And so, yet another politician has run afoul of dat ol’ debbil, Youthful Indiscretions.
Christine O'Donnell, Delaware’s Republican candidate for U.S. Senate, appeared on “Politically Incorrect” 20-plus times not because she was particularly brilliant, but because she provided good material. She was a) cute, b) an extremely moralistic right-wing Christian and c) an anti-masturbation advocate. Sort of the trifecta for a talk show like Bill Maher’s.
When she said she “dabbled in witchcraft” during high school, she wasn’t real specific about her dabbling; apparently, its high point was a date with a “witch,” during which they had a late-night picnic on a Satanic altar (I don’t know a lot about Satanism, but I know just enough about what happens on a Satanic altar to say: Ewwwww).
Given her past of making rather silly statements and urging people to not do something that’s absolutely none of her business, it was a prime “gotcha” moment. In the end, it probably won’t hurt O’Donnell too much. But then, if she really has a chance of winning in November, they ought to throw up a wall around Delaware and designate it the national lunatic asylum.
I thought her revelations relatively mild. That’s especially true because it happened when she was in high school, which is the prime age for doing really stupid things.
Were it not for revelations like O’Donnell’s, about half of the stories you see during a political campaign year would never be written. It’s become standard procedure for the media to conduct a sort of journalistic colonoscopy on every candidate for every office. It happens at every level, but it’s particularly blatant in the case of candidates for national office, because their campaigns are so stage-managed that finding real news is slightly more difficult than finding Jimmy Hoffa.
It’s become something of a cliché that it’s a miracle anybody runs for office anymore, since it opens their whole life up to that kind of minute examination. It’s a measure of the immaturity of our political discourse that anybody even cares what somebody did in high school, short of shooting up the library.
Still, I know I won’t be running for office any time soon.
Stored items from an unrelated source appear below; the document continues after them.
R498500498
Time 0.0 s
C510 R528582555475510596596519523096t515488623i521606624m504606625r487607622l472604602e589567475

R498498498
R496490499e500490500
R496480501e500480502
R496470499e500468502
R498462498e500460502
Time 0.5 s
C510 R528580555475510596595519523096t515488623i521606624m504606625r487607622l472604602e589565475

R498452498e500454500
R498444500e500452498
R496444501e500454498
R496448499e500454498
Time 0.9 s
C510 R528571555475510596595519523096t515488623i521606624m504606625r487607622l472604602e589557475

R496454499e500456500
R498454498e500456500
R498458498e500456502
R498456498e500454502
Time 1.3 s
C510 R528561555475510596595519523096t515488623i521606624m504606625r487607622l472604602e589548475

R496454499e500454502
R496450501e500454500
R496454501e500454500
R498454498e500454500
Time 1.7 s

I wasn’t a particularly wild kid, but suffice it to say that I grew up in the late 1970s, the last great age of excess. I’m not going into any great detail here, but if my mom knew some of what I did in high school and college, I’d still be grounded, which is pretty hard to explain when you’re in your 50s. I will admit, though, that unlike Bill Clinton, I inhaled (and even ate once or twice, which is the source of one of the funnier stories I’m not going to tell you).
But I eventually surrendered gracefully the things of youth (mostly) and was lucky enough that I never got addicted, hurt or killed. There are a lot of people out there like me whose era of youthful stupidity now brings on nothing more serious than a rueful smile and a prayer of thanks that God watches over idiots.
Some people not only cherish their youthful indiscretions; they become part of a sort of life shtick. I’ve always been fascinated by a certain type of person – usually preachers – who talk about what they were like when they were dirtballs earlier in life. They’ll describe their time as a biker or bank robber or some other kind of black hat and make themselves sound like the biggest, baddest cat who ever walked the earth. But now, when they’re telling you that story, they’re extremely pious and good. They’re the kind of people who make Christine O’Donnell look like Heidi Fleiss.
Such people, it seems, have to live their lives at one extreme or the other. For whatever reason, they can’t live where most us do, in the middle, neither saint nor demon. When they’re bad – at least to hear them tell it – they’re really bad, and when they’re good, they’re saintly, or at least aspire to sainthood. Those really are two opposite forms of the same impulse. It’s a sort of all-in existence that would simply exhaust most people physically, spiritually and emotionally. I can’t imagine it’s a pleasant way to live.
Still, if that’s the way you have to order your world for it to make sense, it’s your life. It’s always a fascinating exercise to look back on your life’s arc and follow how you got where you are. Not only do you think about the indiscretions you made in the past; if you’re lucky, you remember the small moments when the music of chance hit a certain note that made all the difference. One of the realizations that mark being a grown-up is that so much of your life hinges on moments you can’t control and, in fact, maybe couldn’t even recognize at the time.
That’s the real, maybe the only, value of youthful indiscretion. William Blake said, “The road of excess leads to the palace of wisdom.” That can be taken too far, but a little youthful excess, even a little youthful stupidity, can prove to be a good thing if you can learn from it.
And that’s the key right there. Doing stupid things, especially when you’re young, isn’t the problem. Doing stupid things again when you’ve already done them and you’re old enough to know better is the problem. Jails are full of people who never learned that.
Christine O’Donnell’s probably hoping the Senate is full of them too.